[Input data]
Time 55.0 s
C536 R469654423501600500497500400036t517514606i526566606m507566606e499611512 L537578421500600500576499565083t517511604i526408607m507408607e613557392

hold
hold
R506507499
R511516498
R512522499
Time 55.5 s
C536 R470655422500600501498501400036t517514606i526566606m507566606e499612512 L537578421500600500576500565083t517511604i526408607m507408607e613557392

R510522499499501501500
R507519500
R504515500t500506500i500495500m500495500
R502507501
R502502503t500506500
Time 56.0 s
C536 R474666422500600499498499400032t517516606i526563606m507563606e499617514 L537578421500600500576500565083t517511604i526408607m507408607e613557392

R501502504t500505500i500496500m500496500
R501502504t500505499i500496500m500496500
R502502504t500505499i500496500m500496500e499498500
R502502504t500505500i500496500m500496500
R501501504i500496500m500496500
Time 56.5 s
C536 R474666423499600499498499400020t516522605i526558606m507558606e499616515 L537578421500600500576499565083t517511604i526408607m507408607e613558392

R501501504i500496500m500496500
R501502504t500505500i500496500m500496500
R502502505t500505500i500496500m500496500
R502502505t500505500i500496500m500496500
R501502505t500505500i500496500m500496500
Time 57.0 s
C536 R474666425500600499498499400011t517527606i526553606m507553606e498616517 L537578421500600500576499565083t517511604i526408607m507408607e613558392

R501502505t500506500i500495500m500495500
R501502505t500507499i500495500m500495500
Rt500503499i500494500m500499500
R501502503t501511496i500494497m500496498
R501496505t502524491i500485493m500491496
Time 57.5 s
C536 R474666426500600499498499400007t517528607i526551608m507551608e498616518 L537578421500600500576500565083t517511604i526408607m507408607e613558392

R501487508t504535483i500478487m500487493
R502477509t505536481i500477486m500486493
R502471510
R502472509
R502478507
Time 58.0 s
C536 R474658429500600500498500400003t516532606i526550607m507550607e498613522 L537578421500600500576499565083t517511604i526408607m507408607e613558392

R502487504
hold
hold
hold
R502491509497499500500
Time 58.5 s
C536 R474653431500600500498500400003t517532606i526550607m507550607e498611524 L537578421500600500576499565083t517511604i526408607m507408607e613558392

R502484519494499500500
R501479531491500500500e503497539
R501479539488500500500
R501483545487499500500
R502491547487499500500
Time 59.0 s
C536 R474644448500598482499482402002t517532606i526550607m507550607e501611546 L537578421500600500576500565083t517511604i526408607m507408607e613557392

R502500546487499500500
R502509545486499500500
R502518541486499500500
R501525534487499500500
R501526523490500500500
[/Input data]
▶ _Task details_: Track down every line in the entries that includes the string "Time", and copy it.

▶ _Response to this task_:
Time 55.0 s
Time 55.5 s
Time 56.0 s
Time 56.5 s
Time 57.0 s
Time 57.5 s
Time 58.0 s
Time 58.5 s
Time 59.0 s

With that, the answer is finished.